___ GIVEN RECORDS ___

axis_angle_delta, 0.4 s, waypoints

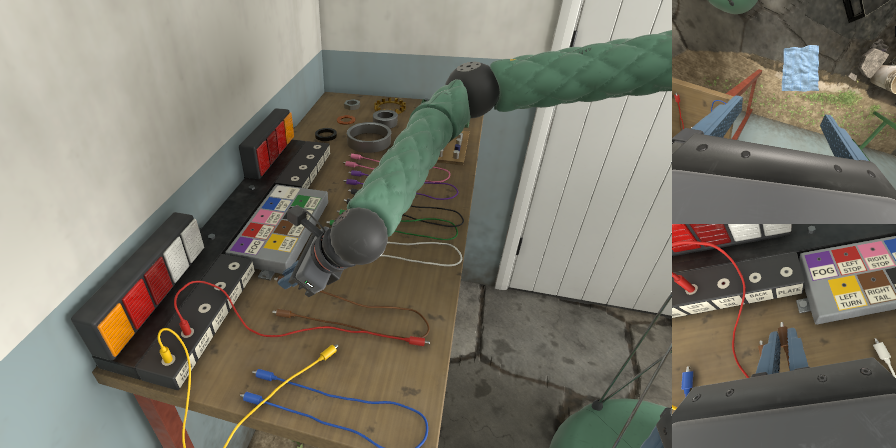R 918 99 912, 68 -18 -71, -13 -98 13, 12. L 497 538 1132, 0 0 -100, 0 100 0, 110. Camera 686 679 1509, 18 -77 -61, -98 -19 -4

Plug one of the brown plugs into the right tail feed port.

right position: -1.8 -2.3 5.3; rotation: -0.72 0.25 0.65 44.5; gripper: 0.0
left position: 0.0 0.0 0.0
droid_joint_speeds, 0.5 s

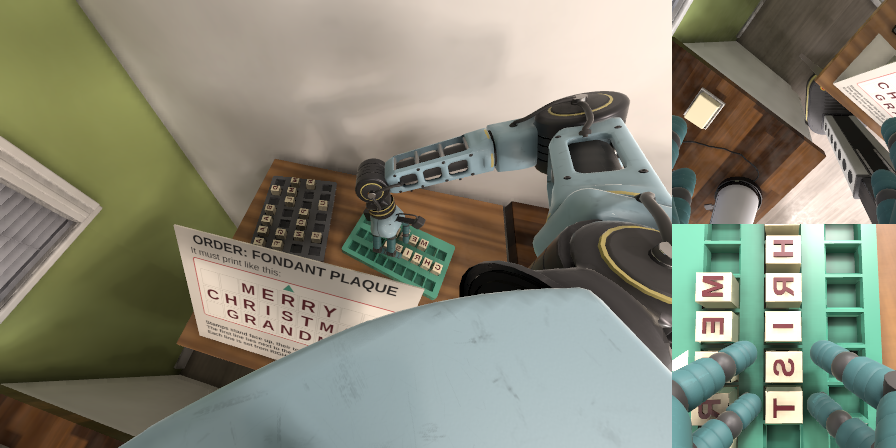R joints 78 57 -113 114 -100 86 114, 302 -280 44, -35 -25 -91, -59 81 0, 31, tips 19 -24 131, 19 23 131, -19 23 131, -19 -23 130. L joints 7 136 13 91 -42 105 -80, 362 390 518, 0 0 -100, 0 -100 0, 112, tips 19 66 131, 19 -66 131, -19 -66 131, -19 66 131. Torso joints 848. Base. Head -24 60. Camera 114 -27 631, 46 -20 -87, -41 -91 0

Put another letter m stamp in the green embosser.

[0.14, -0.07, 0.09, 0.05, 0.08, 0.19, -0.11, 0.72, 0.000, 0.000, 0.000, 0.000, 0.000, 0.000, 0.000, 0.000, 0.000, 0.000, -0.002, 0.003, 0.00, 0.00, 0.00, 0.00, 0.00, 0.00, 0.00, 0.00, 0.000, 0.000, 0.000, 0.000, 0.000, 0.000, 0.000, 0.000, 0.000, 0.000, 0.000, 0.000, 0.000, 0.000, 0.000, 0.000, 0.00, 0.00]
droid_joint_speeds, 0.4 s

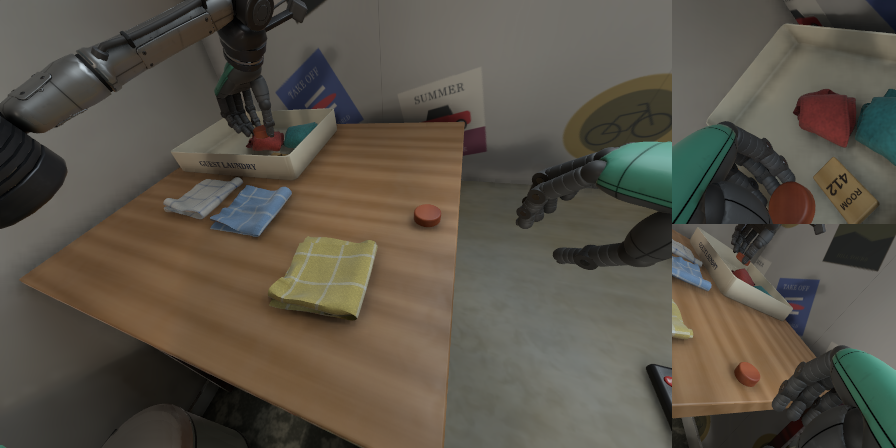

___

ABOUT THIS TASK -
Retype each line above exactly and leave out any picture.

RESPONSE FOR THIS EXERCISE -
axis_angle_delta, 0.4 s, waypoints

R 918 99 912, 68 -18 -71, -13 -98 13, 12. L 497 538 1132, 0 0 -100, 0 100 0, 110. Camera 686 679 1509, 18 -77 -61, -98 -19 -4

Plug one of the brown plugs into the right tail feed port.

right position: -1.8 -2.3 5.3; rotation: -0.72 0.25 0.65 44.5; gripper: 0.0
left position: 0.0 0.0 0.0
droid_joint_speeds, 0.5 s

R joints 78 57 -113 114 -100 86 114, 302 -280 44, -35 -25 -91, -59 81 0, 31, tips 19 -24 131, 19 23 131, -19 23 131, -19 -23 130. L joints 7 136 13 91 -42 105 -80, 362 390 518, 0 0 -100, 0 -100 0, 112, tips 19 66 131, 19 -66 131, -19 -66 131, -19 66 131. Torso joints 848. Base. Head -24 60. Camera 114 -27 631, 46 -20 -87, -41 -91 0

Put another letter m stamp in the green embosser.

[0.14, -0.07, 0.09, 0.05, 0.08, 0.19, -0.11, 0.72, 0.000, 0.000, 0.000, 0.000, 0.000, 0.000, 0.000, 0.000, 0.000, 0.000, -0.002, 0.003, 0.00, 0.00, 0.00, 0.00, 0.00, 0.00, 0.00, 0.00, 0.000, 0.000, 0.000, 0.000, 0.000, 0.000, 0.000, 0.000, 0.000, 0.000, 0.000, 0.000, 0.000, 0.000, 0.000, 0.000, 0.00, 0.00]
droid_joint_speeds, 0.4 s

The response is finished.